Мишка исподлобья взглянул на Толика, поднял с земли свой портфель и молча пошел прочь. Ребята, поняв, что представление закончилось, тоже разошлись. Толик остался один. Он видел, как, сгорбившись, будто неся на своих плечах большую обиду, удаляется от него Мишка. Толику вдруг стало нехорошо и тоскливо, словно он остался один во всем мире. Он убеждал себя, что спор был все-таки честный. Уроков он на самом деле не учил. И щелчки, которые получил Мишка, тоже были честными. Но на душе у него было по-прежнему противно, а Мишка уходил все дальше и дальше.

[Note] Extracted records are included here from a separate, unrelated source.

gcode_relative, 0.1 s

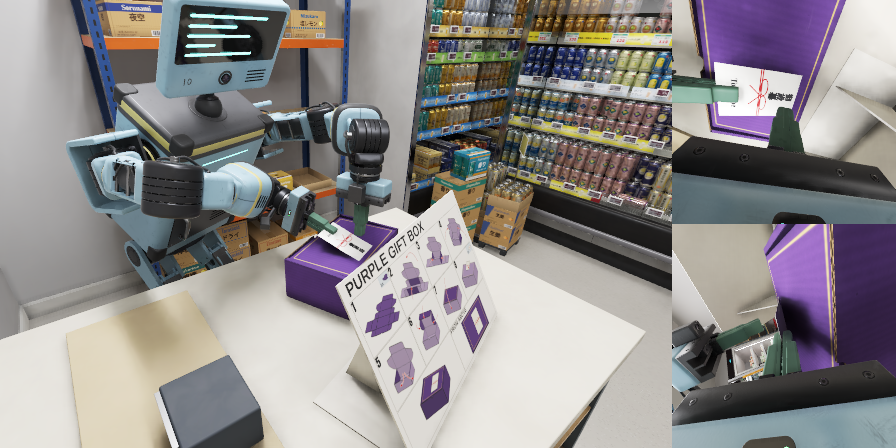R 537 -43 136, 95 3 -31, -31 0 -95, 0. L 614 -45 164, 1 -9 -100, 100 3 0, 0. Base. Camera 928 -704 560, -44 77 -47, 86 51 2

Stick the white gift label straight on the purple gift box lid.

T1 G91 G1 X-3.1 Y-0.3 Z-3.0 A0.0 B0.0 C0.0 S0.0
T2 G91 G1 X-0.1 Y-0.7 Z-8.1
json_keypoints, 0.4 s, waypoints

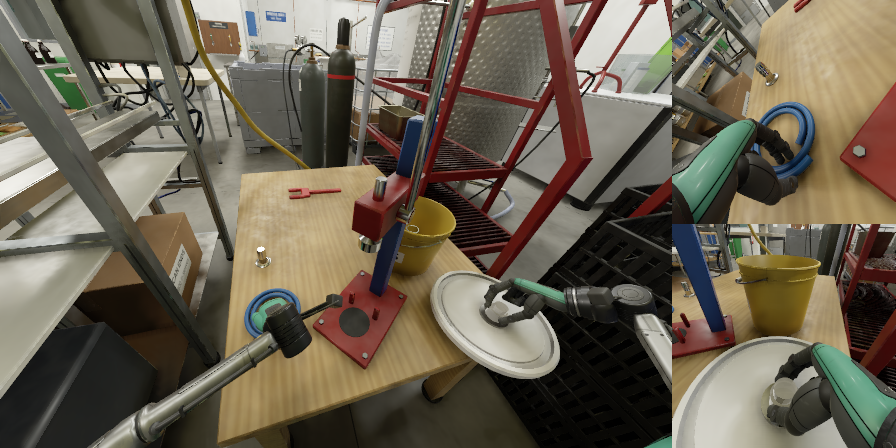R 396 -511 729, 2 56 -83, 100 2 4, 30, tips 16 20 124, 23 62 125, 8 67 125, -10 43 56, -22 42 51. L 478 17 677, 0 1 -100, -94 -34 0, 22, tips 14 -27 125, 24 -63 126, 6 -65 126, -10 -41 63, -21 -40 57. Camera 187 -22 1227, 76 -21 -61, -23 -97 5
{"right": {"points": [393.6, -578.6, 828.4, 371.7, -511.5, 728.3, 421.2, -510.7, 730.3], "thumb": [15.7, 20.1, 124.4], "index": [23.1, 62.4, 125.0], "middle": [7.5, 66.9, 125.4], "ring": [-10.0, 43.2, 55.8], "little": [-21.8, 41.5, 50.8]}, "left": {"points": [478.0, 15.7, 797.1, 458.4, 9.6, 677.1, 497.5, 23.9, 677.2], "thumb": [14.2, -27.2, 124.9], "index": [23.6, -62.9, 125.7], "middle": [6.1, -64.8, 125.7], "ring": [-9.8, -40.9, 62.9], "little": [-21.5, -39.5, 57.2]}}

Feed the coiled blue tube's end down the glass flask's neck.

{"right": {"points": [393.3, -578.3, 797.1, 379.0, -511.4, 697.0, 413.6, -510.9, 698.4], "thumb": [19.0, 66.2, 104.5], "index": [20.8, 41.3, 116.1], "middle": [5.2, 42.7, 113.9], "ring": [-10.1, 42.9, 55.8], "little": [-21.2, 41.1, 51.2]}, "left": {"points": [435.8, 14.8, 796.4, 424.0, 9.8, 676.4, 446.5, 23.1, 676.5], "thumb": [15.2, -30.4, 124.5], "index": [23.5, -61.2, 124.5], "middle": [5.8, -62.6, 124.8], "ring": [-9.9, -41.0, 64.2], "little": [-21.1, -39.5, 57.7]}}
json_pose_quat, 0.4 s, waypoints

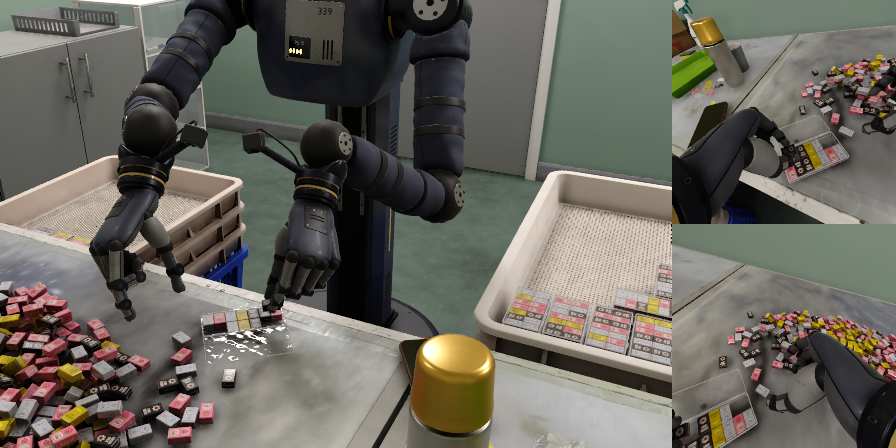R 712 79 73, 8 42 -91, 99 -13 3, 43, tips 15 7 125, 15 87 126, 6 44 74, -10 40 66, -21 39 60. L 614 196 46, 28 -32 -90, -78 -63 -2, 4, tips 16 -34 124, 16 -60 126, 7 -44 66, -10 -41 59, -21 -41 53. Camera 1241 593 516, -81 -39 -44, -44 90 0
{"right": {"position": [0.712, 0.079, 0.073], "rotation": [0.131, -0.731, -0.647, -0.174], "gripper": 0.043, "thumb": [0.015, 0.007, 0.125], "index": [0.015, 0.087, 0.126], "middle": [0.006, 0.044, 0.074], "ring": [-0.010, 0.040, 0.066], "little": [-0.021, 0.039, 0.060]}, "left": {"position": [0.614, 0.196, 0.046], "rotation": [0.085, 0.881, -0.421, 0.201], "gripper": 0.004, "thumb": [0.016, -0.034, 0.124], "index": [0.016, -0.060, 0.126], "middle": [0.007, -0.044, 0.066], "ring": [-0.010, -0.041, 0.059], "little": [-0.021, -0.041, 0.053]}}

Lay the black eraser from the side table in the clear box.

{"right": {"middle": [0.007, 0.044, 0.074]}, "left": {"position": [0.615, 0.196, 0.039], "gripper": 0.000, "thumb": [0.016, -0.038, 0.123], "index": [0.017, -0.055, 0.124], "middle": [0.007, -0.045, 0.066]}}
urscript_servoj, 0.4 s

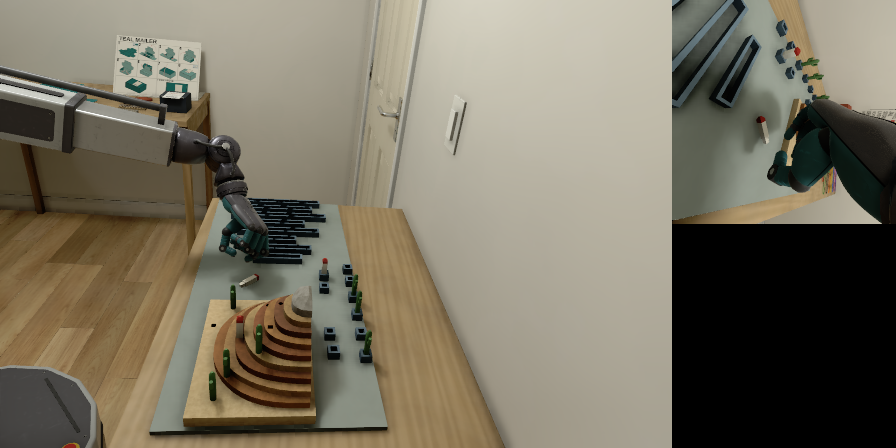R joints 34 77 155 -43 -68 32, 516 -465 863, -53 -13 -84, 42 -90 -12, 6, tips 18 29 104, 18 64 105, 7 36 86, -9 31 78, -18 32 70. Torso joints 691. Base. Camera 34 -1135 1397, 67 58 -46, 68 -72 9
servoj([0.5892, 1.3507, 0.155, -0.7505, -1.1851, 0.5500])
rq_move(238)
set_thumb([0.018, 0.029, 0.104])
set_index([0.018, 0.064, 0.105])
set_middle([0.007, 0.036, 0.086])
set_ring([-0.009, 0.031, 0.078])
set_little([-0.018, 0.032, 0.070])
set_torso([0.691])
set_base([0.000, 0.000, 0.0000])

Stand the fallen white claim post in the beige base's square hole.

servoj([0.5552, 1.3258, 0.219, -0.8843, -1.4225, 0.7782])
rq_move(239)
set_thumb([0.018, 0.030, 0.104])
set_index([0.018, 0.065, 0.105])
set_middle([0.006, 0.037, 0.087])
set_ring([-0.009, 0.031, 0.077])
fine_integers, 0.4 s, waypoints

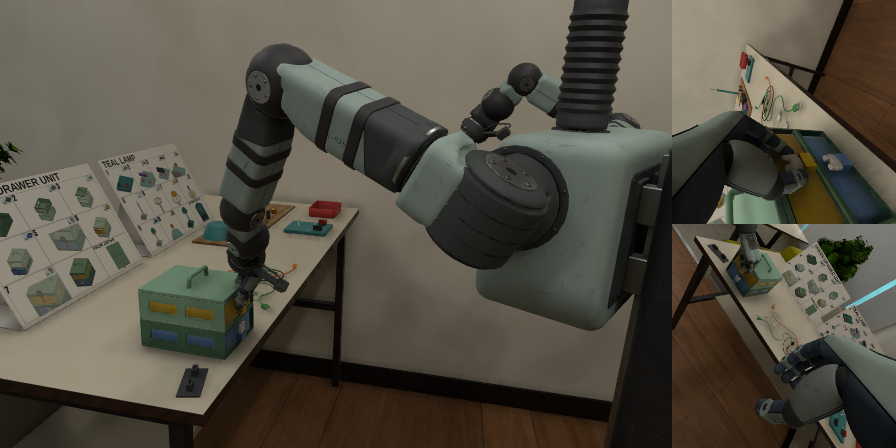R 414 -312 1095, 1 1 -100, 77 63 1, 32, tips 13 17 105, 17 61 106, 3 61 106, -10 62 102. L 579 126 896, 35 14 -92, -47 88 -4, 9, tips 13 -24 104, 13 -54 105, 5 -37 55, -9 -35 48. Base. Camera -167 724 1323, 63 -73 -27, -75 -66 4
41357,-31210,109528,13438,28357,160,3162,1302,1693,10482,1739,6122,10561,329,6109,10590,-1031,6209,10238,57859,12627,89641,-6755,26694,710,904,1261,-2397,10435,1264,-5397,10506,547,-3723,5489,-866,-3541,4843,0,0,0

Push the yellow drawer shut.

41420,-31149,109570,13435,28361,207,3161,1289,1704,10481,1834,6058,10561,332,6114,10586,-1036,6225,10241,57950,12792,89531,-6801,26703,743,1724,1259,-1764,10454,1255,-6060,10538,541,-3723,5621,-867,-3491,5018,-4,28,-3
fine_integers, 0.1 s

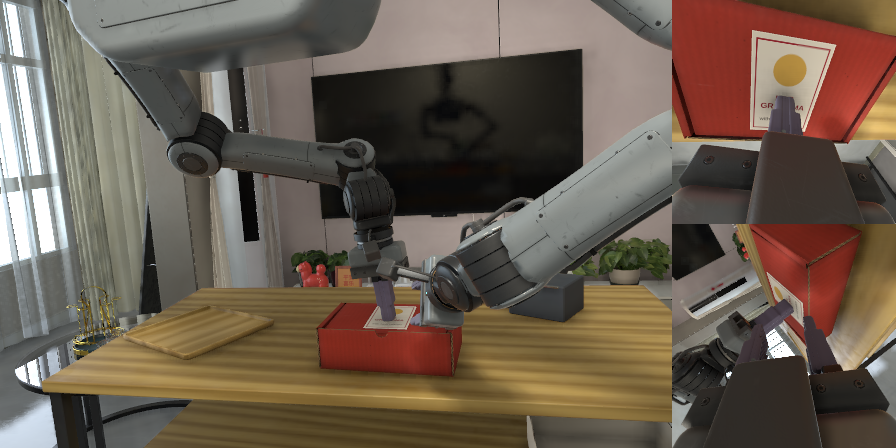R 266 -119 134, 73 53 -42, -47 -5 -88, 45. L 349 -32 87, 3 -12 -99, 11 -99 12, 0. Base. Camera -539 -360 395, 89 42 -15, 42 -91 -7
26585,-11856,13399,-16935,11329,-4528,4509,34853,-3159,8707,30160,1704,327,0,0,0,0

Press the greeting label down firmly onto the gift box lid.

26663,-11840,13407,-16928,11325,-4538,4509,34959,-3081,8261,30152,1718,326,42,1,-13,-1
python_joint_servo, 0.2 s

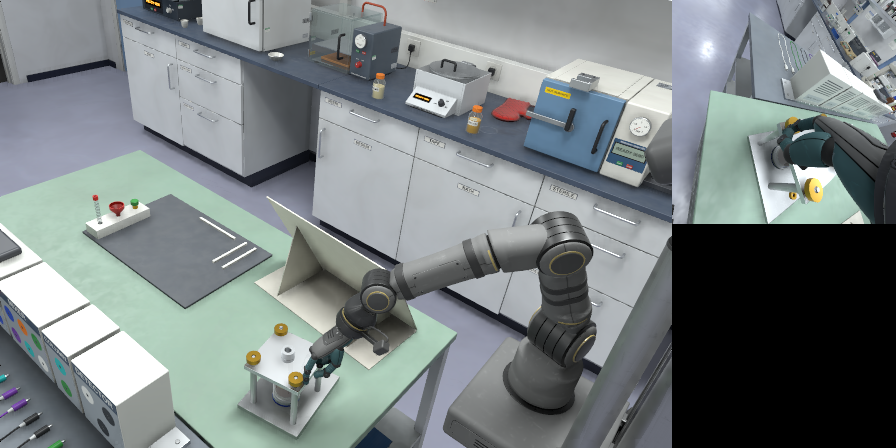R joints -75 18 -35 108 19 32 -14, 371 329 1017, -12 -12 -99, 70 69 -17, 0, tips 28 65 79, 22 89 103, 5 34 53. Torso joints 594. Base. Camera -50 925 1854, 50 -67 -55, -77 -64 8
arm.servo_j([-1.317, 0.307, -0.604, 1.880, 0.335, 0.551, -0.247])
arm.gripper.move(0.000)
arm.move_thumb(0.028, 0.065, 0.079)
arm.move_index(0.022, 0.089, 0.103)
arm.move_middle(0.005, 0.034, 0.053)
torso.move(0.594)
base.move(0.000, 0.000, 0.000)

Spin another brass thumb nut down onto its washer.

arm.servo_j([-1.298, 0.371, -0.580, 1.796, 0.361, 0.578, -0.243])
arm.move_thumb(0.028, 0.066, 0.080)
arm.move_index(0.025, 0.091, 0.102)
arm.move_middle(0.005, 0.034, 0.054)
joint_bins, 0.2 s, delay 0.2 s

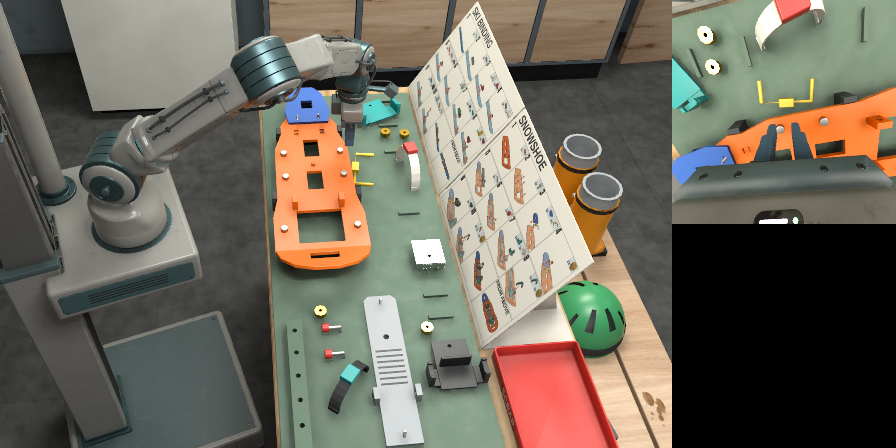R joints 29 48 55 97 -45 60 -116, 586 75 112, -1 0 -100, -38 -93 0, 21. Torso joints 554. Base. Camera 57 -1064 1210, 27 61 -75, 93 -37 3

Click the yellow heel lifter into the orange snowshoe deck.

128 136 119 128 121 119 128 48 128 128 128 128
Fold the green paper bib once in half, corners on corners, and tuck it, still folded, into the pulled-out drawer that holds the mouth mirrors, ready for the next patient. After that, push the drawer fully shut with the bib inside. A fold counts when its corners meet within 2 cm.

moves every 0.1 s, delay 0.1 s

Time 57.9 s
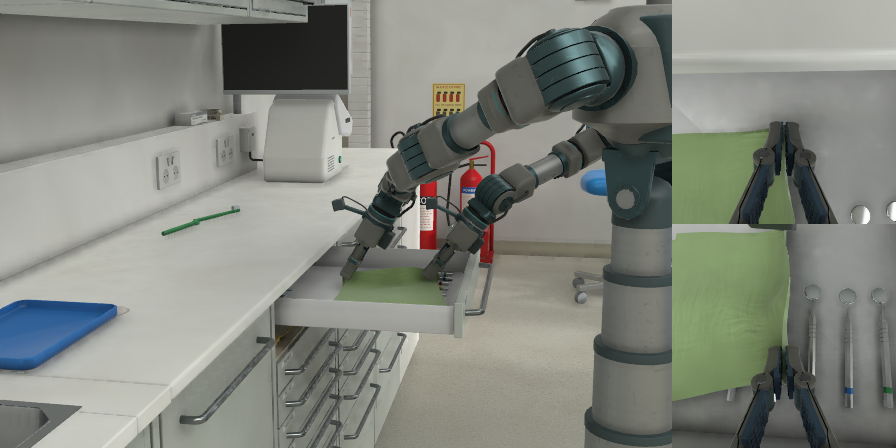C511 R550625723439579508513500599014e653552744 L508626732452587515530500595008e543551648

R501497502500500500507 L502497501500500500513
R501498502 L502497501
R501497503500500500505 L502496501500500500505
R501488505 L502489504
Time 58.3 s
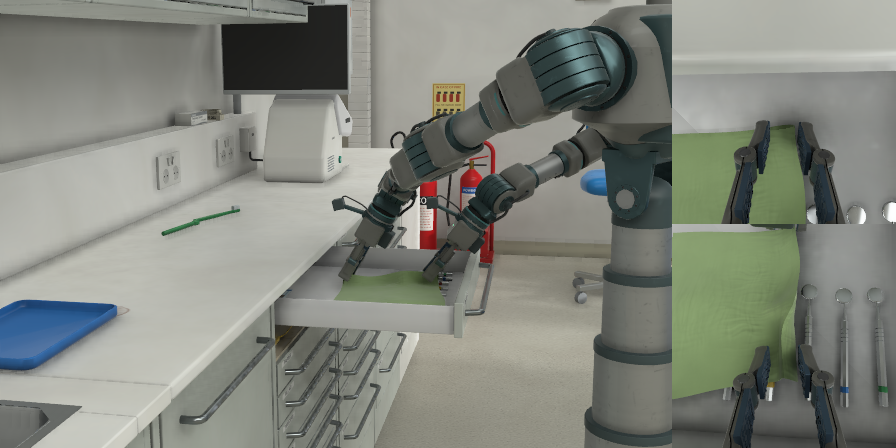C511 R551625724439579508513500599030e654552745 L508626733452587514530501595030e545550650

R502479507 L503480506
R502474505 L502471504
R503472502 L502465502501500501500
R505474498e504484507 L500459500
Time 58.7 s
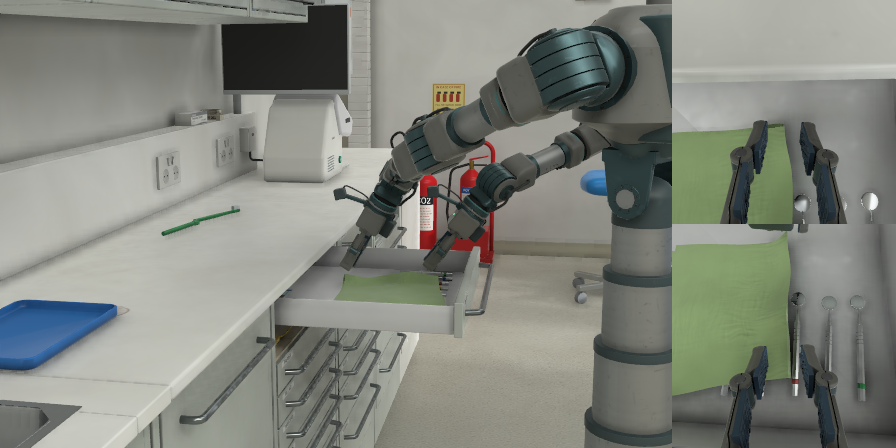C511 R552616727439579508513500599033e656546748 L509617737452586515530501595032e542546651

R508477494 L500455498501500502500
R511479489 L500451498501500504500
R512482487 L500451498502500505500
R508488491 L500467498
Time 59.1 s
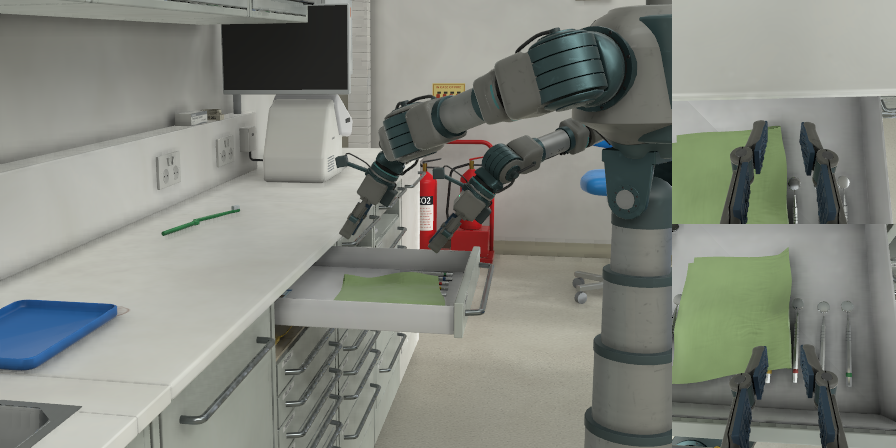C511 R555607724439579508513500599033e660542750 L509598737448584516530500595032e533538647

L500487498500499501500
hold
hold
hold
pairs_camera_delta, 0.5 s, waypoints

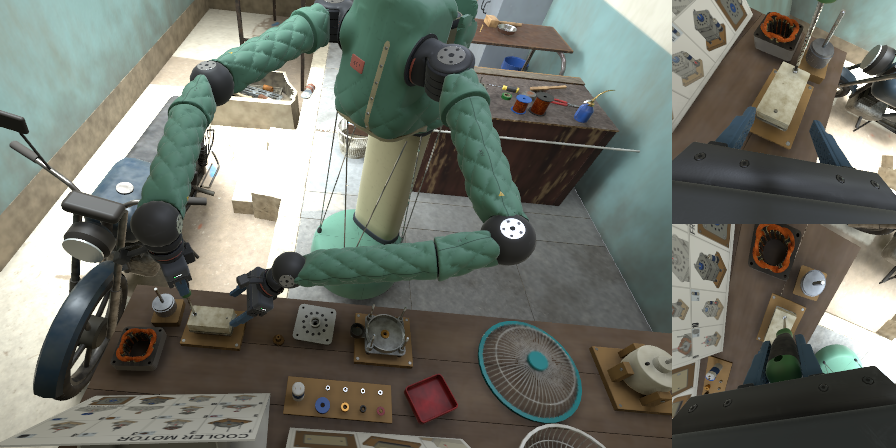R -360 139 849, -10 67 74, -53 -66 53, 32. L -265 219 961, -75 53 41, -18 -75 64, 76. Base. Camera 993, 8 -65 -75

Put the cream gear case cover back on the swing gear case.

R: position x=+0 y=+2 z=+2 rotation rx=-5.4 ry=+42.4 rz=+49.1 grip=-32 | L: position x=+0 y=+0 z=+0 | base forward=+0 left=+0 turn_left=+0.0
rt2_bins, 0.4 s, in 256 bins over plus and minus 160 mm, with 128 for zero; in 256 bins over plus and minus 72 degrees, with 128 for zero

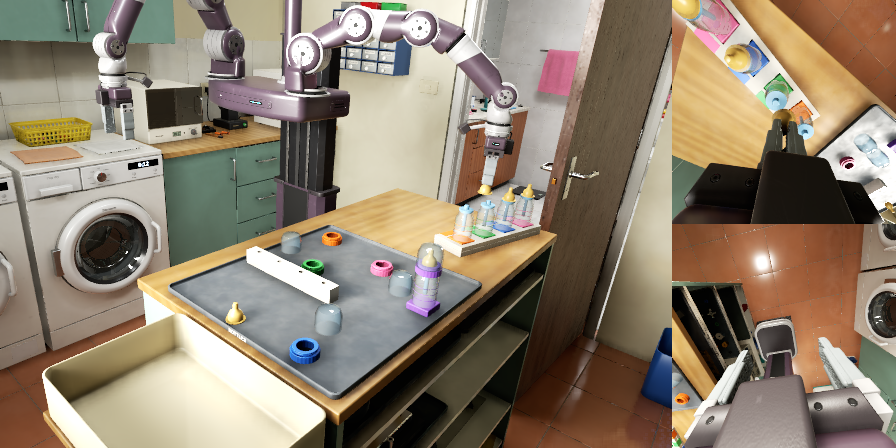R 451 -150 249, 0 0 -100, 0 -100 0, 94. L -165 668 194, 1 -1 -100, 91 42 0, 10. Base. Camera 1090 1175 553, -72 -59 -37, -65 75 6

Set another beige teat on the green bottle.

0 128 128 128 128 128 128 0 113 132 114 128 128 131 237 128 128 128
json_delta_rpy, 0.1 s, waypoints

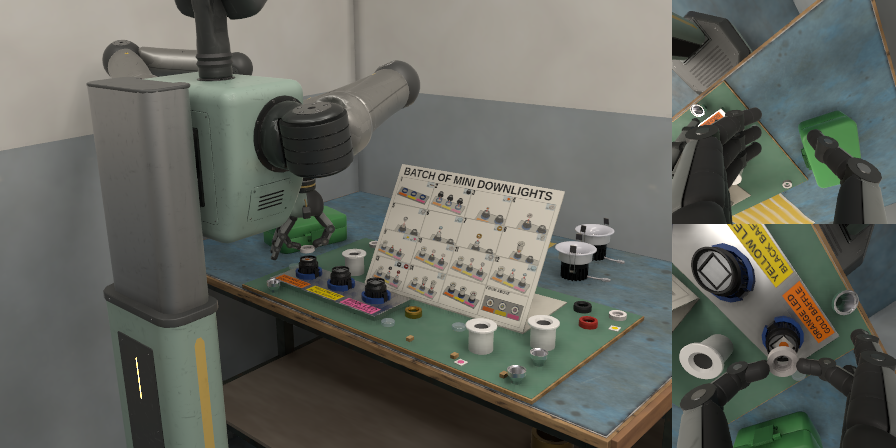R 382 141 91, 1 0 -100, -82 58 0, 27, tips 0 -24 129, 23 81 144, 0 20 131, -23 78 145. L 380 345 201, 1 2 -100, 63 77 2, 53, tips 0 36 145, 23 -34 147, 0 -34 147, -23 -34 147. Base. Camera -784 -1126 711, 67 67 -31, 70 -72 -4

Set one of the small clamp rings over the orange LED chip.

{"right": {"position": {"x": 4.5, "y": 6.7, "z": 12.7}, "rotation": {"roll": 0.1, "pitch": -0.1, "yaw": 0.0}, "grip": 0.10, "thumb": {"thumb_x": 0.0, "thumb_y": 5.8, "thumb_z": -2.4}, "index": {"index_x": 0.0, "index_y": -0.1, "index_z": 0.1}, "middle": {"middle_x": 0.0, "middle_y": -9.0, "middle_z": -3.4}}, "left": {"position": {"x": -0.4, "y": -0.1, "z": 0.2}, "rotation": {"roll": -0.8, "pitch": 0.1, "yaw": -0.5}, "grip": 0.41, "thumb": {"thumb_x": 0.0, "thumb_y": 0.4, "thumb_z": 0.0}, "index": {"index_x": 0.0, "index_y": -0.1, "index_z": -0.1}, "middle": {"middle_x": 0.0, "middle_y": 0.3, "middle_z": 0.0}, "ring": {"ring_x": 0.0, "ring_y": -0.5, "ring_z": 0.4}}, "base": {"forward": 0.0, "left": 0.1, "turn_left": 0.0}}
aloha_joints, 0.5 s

— Мишка, подожди, — крикнул Толик и бросился вдогонку.
— Мишка, ведь ты же проспорил, — сказал он, дергая друга за рукав. — Чего ты обиделся, если сам проспорил?
— Отстань, — сказал Мишка. — Я не обиделся, Я с тобой не разговариваю.
— А хочешь мне щелкнуть? — предложил Толик.
Мишка наклонил голову и зашагал еще быстрее. Он больше ничего не отвечал Толику и не оборачивался, и Толику вдруг стало жалко Мишку и обидно, что они поссорились. Почему-то Толику было жалко и себя тоже, и он очень хотел придумать что-нибудь, отчего все стало бы по-прежнему.
Конечно, Толик мог сломать спичку, и Мишка побежал бы к нему обниматься. Сначала Толик так и хотел сделать. Но тут же он подумал, что Мишка после этого только и будет что обниматься и перестанет быть прежним Мишкой. Таких друзей коробок мог наделать сколько угодно. А Мишка все-таки был один.
Тогда Толик, внезапно решившись, выхватил из кармана коробок, подбежал к Мишке и протянул ему спички.
— Мишка, — сказал он, — ладно, давай мы их пополам разделим. Ты сам раздели, а потом я тебе расскажу.
Но Мишка молча оттолкнул руку Толика. Спички рассыпались по тротуару. А пока Толик их подбирал, Мишка скрылся за углом дома.